Why Singapore is seen as the model for Japan’s casino gamble

20-Dec-2016 Intellasia | SCMP | 6:00 AM Print This Post

Despite being one of the world’s top casino gambling destinations, Singapore is a mere shadow of Macau or Las Vegas, with its only two casinos tucked away inconspicuously in sprawling resort facilities meant to beckon residents with other delights rather than betting.

The Singapore model of casinos as part of integrated resorts has been closely studied by Japan, with several Japanese government officials visiting the city state in recent years, ahead of the Japanese parliament enacting a law on Thursday to legalise casino gambling in the country.

The wealthy but strait-laced island nation broke with its Asian conservatism to allow the first two casinos to be established in 2010 as part of so-called integrated resorts – the Marina Bay Sands downtown and the Resorts World Sentosa on Sentosa Island, off southern Singapore.

In doing so, it took a highly regulated, calibrated approach that tried to find a balance between the need to stay ahead of the competition as a tourist destination while also introducing safeguards to shelter the local population from the social ills of gambling.
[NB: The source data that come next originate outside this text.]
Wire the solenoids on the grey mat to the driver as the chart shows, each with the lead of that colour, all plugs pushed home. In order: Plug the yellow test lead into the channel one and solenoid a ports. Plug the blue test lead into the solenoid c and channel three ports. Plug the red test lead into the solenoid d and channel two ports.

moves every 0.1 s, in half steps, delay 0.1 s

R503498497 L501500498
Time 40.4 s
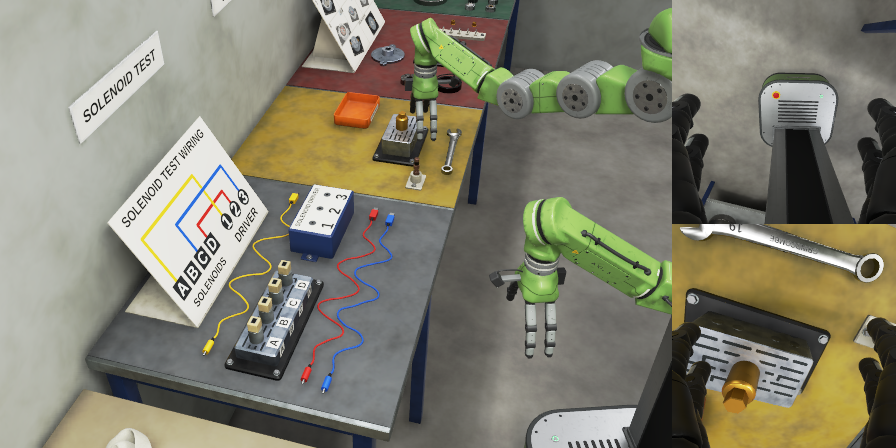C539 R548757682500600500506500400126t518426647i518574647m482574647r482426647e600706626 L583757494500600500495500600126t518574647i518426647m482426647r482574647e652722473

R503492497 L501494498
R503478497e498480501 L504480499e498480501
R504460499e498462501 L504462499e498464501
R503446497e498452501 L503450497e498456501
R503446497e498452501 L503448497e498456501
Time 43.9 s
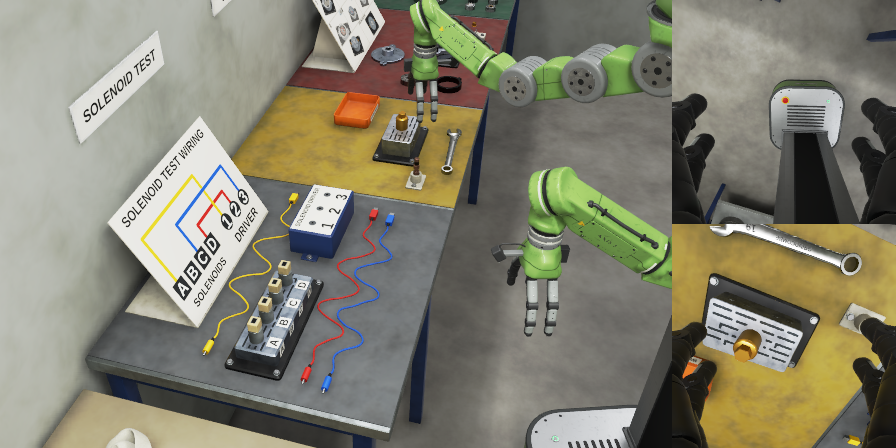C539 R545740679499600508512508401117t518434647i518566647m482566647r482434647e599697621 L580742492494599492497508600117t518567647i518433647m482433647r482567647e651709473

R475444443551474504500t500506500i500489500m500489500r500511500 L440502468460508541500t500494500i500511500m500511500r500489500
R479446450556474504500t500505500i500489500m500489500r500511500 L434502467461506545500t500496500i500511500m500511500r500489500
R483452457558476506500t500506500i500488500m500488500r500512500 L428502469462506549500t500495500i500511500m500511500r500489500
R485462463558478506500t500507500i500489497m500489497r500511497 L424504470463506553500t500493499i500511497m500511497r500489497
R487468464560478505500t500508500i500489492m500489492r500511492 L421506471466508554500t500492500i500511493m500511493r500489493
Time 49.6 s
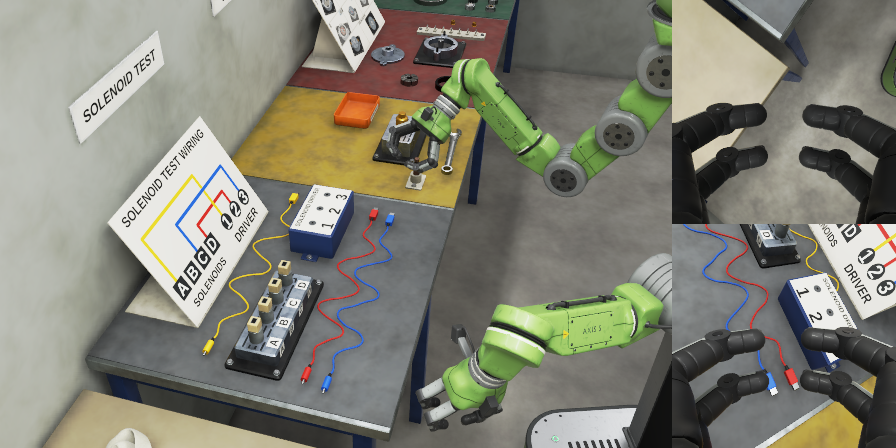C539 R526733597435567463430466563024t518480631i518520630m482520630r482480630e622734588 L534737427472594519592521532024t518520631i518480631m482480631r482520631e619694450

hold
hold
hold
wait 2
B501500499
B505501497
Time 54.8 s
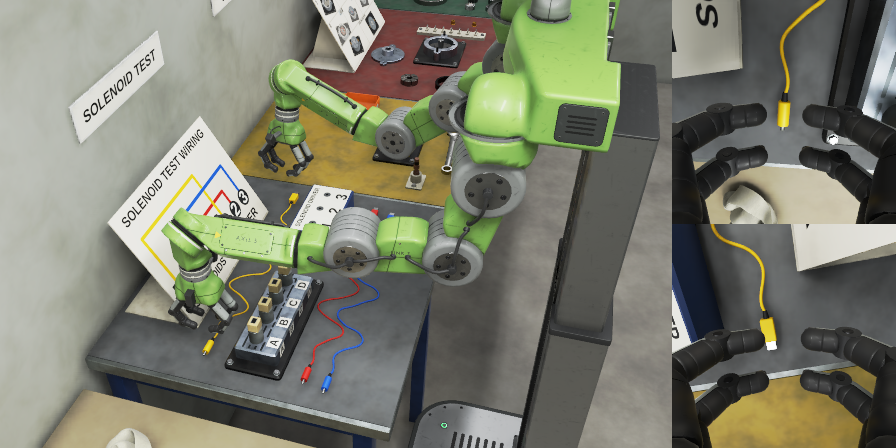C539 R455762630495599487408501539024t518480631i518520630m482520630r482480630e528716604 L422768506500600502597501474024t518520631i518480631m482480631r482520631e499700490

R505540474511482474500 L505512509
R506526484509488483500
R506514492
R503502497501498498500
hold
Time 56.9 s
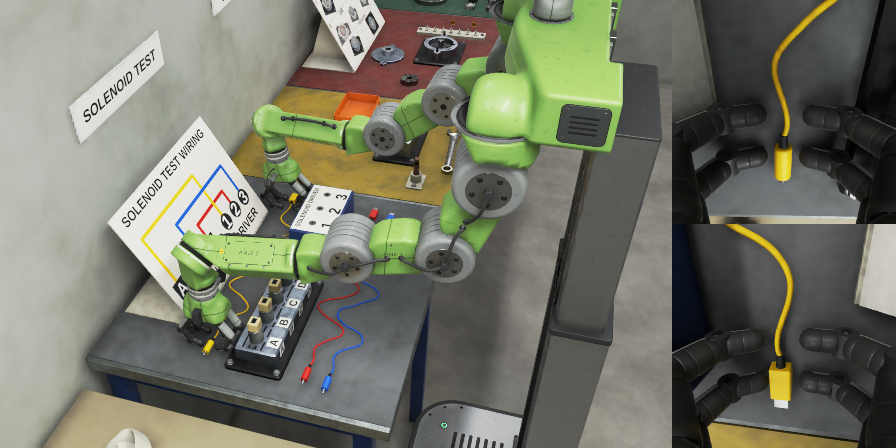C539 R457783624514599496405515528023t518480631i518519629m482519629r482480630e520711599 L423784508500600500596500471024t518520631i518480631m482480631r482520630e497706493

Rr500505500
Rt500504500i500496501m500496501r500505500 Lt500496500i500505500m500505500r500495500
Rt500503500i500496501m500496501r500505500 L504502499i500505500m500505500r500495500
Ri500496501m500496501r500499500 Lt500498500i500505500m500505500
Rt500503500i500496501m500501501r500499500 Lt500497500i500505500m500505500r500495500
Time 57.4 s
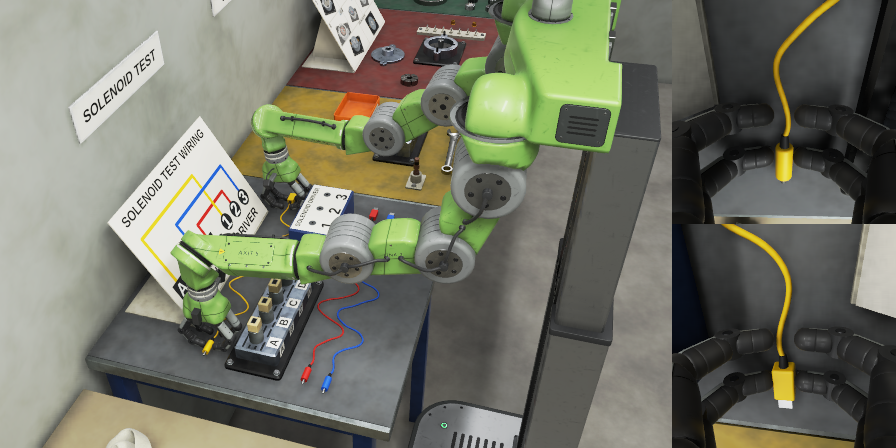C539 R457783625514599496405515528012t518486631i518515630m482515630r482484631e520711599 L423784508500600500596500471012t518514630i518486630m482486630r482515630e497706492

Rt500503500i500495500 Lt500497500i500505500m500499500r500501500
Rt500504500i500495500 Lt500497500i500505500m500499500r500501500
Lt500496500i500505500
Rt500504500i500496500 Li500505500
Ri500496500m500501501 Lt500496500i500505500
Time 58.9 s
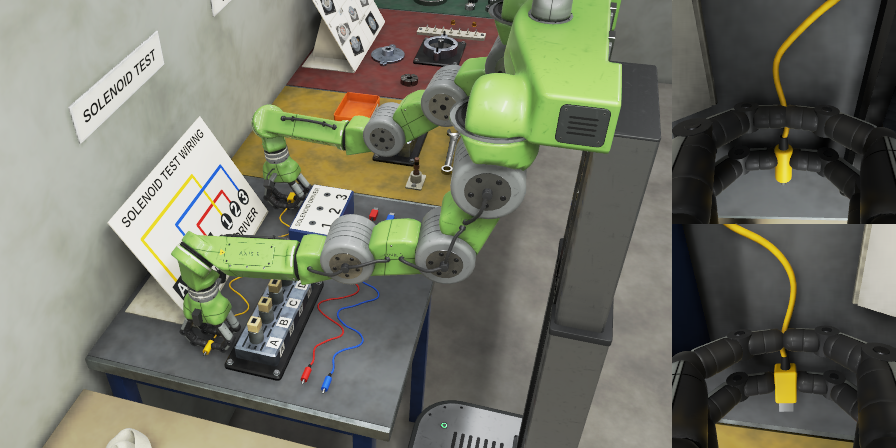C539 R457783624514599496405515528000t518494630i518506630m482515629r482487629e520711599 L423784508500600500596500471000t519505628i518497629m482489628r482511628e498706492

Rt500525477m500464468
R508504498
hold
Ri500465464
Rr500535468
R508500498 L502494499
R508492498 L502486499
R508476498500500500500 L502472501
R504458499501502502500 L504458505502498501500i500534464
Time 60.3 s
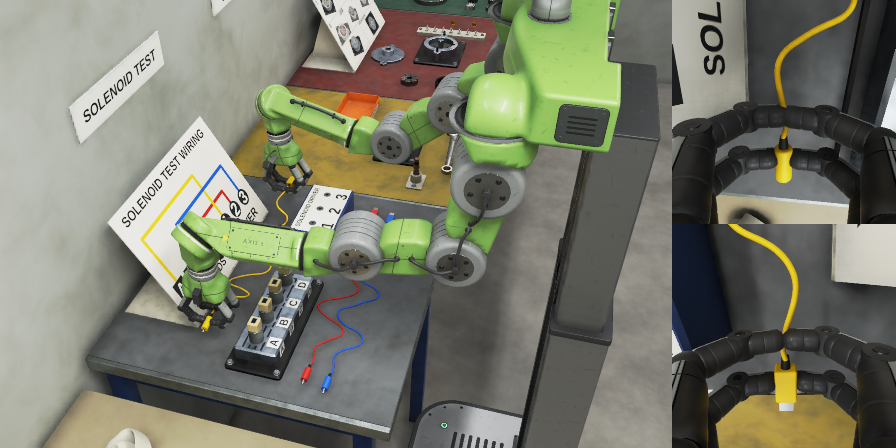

“Many governments like Japan want to study the Singapore model, maybe [because] we have effectively pioneered one in which we are able to extract the maximum benefits of casino gaming and yet minimising the downside, minimising because you can’t run away from the fact that there will be social disamenities,” said Eugene Tan, associate professor of law at the Singapore Management University.

From the beginning, the government did not envision Singapore becoming another Las Vegas or Macau. As Singapore prime minister Lee Hsien Loong said in 2005 when he announced the cabinet’s decision to allow casinos: “We are not aiming to become like Las Vegas or Macau, where gambling is the main industry. We will not allow casinos to sport garish neon displays on the facades and have jackpot machines everywhere.”

The government made clear that casinos would have to be part of integrated resorts, and should occupy less than 3 per cent of the total area of the resort.

At the Marina Bay Sands in the business district, the casino is cloistered in a huge complex dominated by an exhibition and convention centre and a shopping mall, facing the three imposing 55-storey towers of a 2,600 room luxury hotel, linked at the rooftop by the Sands SkyPark – itself an architectural feat.

Its gleaming casino has four floors with about 160,000 square feet of gaming space and about 610 table games and 2,500 slot machines.

Currently, the chips are down for casinos around the world, including those in Singapore, due partly to a corruption crackdown in China that is deterring high rollers and a protracted global economic slowdown, as well as competition from other Asian rivals.

Despite this, Singapore’s two casinos have not only become big money spinners for the operators of the resorts, contributing about three quarters of their earnings for each of them, but also for the Singapore economy.

Visitor arrivals numbers to the city state jumped from 9.7 million in 2009 to 15.6 million in 2013, and stood at 15.2 million last year, according to data from Singapore’s Department of Statistics. Tourist receipts jumped from S$12.8 billion (US$8.8 billion) in 2009 to S$22 billion last year.

Together, the two resorts accounted for between 1.5 and 2 per cent of Singapore’s economy and created more than 20,000 jobs. However, there is also a dark side to casino gambling.

The government knew of its negative effects on society and so, from the beginning, the casinos had been designed to attract foreign visitors while regulations were enacted to discourage locals from gambling at the casinos.

The entrances of Singapore’s casinos, which operate 24 hours daily, must offer different lanes that separate foreigners and locals. Foreigners enter without hassle but residents must pay a S$100 entry levy or a S$2000 annual entry levy. Inside, there are closed-circuit cameras everywhere.

There is also a system of exclusions, by which those in dire financial difficulties can be blacklisted and barred from entering the casinos. People can also apply to bar themselves or their family members from the casinos.

However, there are still people who get trapped by gambling addiction or bad debts because of gambling.

A 78-year-old retired Singaporean engineer said he lost S$200,000 of his savings within a year at Singapore’s two casinos, and then began to borrow money from illegal money lenders to feed his addiction, and soon found himself with a mountain of debts he could not settle. In desperation, he finally sought help from one the voluntary groups that have appeared in Singapore to help people like him. He applied to exclude himself from the casinos and has not visited one since.

“The Japanese government should not let local people go to casinos,” he said when asked what he thought of the Japanese government’s plan to allow casino gambling for the first time in Japan. “It is better to allow only foreigners in. If you allow local people in, many people will become bankrupt and commit suicide.”